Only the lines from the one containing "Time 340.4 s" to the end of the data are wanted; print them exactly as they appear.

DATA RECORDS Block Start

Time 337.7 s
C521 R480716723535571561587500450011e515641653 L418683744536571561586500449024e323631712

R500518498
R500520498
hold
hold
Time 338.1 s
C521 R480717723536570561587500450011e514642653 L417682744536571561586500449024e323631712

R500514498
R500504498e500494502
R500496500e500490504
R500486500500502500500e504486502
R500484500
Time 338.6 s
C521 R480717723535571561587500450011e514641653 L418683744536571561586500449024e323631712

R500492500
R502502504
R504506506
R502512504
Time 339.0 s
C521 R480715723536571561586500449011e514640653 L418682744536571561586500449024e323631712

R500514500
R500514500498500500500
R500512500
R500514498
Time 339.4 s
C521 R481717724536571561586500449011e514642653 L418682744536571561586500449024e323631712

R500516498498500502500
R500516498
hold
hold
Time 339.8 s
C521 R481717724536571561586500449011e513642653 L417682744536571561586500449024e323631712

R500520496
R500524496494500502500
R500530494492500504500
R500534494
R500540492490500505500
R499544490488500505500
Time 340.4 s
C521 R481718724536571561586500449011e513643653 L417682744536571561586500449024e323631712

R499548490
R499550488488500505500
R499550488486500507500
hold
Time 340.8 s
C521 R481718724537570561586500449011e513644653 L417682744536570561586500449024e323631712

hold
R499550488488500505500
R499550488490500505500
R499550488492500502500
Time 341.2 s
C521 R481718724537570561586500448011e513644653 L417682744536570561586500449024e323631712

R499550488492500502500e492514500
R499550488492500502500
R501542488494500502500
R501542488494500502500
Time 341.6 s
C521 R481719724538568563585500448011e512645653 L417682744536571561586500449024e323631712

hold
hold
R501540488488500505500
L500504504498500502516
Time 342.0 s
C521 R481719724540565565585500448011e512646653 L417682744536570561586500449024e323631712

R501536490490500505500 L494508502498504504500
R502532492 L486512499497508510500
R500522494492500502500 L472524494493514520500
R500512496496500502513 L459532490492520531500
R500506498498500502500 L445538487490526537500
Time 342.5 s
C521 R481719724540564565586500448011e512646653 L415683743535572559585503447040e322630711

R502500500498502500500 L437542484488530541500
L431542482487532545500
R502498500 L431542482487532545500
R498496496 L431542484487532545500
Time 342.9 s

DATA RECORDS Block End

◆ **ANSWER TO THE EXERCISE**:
Time 340.4 s
C521 R481718724536571561586500449011e513643653 L417682744536571561586500449024e323631712

R499548490
R499550488488500505500
R499550488486500507500
hold
Time 340.8 s
C521 R481718724537570561586500449011e513644653 L417682744536570561586500449024e323631712

hold
R499550488488500505500
R499550488490500505500
R499550488492500502500
Time 341.2 s
C521 R481718724537570561586500448011e513644653 L417682744536570561586500449024e323631712

R499550488492500502500e492514500
R499550488492500502500
R501542488494500502500
R501542488494500502500
Time 341.6 s
C521 R481719724538568563585500448011e512645653 L417682744536571561586500449024e323631712

hold
hold
R501540488488500505500
L500504504498500502516
Time 342.0 s
C521 R481719724540565565585500448011e512646653 L417682744536570561586500449024e323631712

R501536490490500505500 L494508502498504504500
R502532492 L486512499497508510500
R500522494492500502500 L472524494493514520500
R500512496496500502513 L459532490492520531500
R500506498498500502500 L445538487490526537500
Time 342.5 s
C521 R481719724540564565586500448011e512646653 L415683743535572559585503447040e322630711

R502500500498502500500 L437542484488530541500
L431542482487532545500
R502498500 L431542482487532545500
R498496496 L431542484487532545500
Time 342.9 s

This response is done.